I spent a few minutes trying to adapt #13722 to use this API and while I did not finish, it was going quite well

All I think this PR needs is

Update the remote_catalog.rs example to use these new helpers
Add a link in the docs of AsyncCatalog, etc to the remote_catalog.rs example

alamb · 2024-12-19T12:18:09Z

datafusion/catalog/src/async.rs

+    ///
+    /// If a table reference's catalog name does not match this name then the reference will be ignored
+    /// when calculating the cached set of tables (this allows other providers to supply the table)
+    fn catalog_name(&self) -> &str;


When trying this API out I didn't fully understand this API (or what i should return) -- maybe if it is optional / has an advanced usecase we could provide a default implementation

Suggested change

fn catalog_name(&self) -> &str;

fn catalog_name(&self) -> Option<&str> { return None }

Yeah, I was a bit torn on this anyways. The problem arises when the user wants to use an AsyncSchemaProvider or AsyncCatalogProvider as the top level catalog. In these cases it isn't clear what we should do with full / partial table references.

For example, if the user adds an AsyncSchemaProvider and then tries to resolve the query "SELECT * FROM weston.public.my_table" what should we do?

We could just assume that all table references are intended for us. This works as long as this schema provider is the only provider registered. If there are multiple providers registered then we need to know which to use for a given table reference somehow.

We could assume we don't match the table reference and we will only match bare references.

Or we can require schema providers to supply their own name and the catalog name so that we can filter references that apply (this is what I do)

The main problem with the current approach is that users whose top level is an AsyncCatalogProviderList have to implement these methods even though they are meaningless (we will do the filtering in the higher level resolve function).

We should probably do whatever the synchronous planner does in this case but I just didn't know. If I register a schema provider with a SessionContext and then call sql with a full (not bare) table reference then does it apply the provider I registered or not?

datafusion/catalog/src/async.rs

westonpace · 2024-12-19T19:21:21Z

When i said "engine" i meant datafusion core. I would want the core to do what you described as "expect a planner to cache lookups"

@findepi Ok, I understand what you mean by engine now. I agree that we could maybe move this kind of caching into the planner itself. If we did so I think we could keep the traits and just let the resolve method deprecate and eventually go away.

You mean "engines" in plural. How this new code is going to be used? In datafusion and/or elsewhere?

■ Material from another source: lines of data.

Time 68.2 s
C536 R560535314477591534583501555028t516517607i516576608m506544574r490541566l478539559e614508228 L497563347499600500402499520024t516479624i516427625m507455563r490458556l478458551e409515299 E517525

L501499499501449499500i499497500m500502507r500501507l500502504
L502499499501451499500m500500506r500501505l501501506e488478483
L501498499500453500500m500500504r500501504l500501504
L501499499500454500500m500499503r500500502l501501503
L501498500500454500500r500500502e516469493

I'm currently using a copy of these traits / structs in some LanceDB stuff. Our enterprise / cloud product has a simple catalog. We are not generally stressed too much about queries-per-second so my main goal has been adapting our (asynchronous) catalog into datafusion.

There's some movement to add a (more polished) catalog to our OSS stuff as well. When it comes to SQL queries LanceDB is pretty much a frontend for datafusion and so whatever we use as a catalog we will need to integrate.

alamb · 2024-12-30T10:39:53Z

Just checking in on this PR -- as I understand it the remaining item is to update the async catalog example to use the new structures

@westonpace do you plan to do so?

westonpace · 2024-12-31T03:55:38Z

I do, but it won't happen before Thursday, apologies (finishing up winter break).

alamb · 2024-12-31T20:27:05Z

I do, but it won't happen before Thursday, apologies (finishing up winter break).

Great! Thanks -- no worries. I was just trying to make sure the PRs didn't get stuck

…catalogs

westonpace · 2025-01-03T01:36:59Z

@alamb I've rebased and updated the example. I think the only remaining issue is your comment here:

When trying this API out I didn't fully understand this API (or what i should return) -- maybe if it is optional / has an advanced usecase we could provide a default implementation

The basic problem I think is this. We are evaluating the table references directly ourselves and so we have to figure out which table references make sense for the schema provider. In the sync case this is not necessary because you do this:

ctx.catalog("my_catalog").unwrap().register_schema("my_schema", Arc::clone(&remote_schema))?;

As a result, by the time the query planner is even using your table provider, it already has done the lookup into my_catalog and my_schema. We, however, can't rely on that, because we're working with the table providers themselves. Or, to put it another way, I am replacing this part of your example:

    let table_names = references.iter().filter_map(|r| {
        if refers_to_schema("datafusion", "remote_schema", r) {
            Some(r.table())
        } else {
            None
        }
    });

I need to filter down the references to figure out which ones apply to the schema provider before I send the request out to the remote catalog (to allow the possibility that other requests are handled elsewhere).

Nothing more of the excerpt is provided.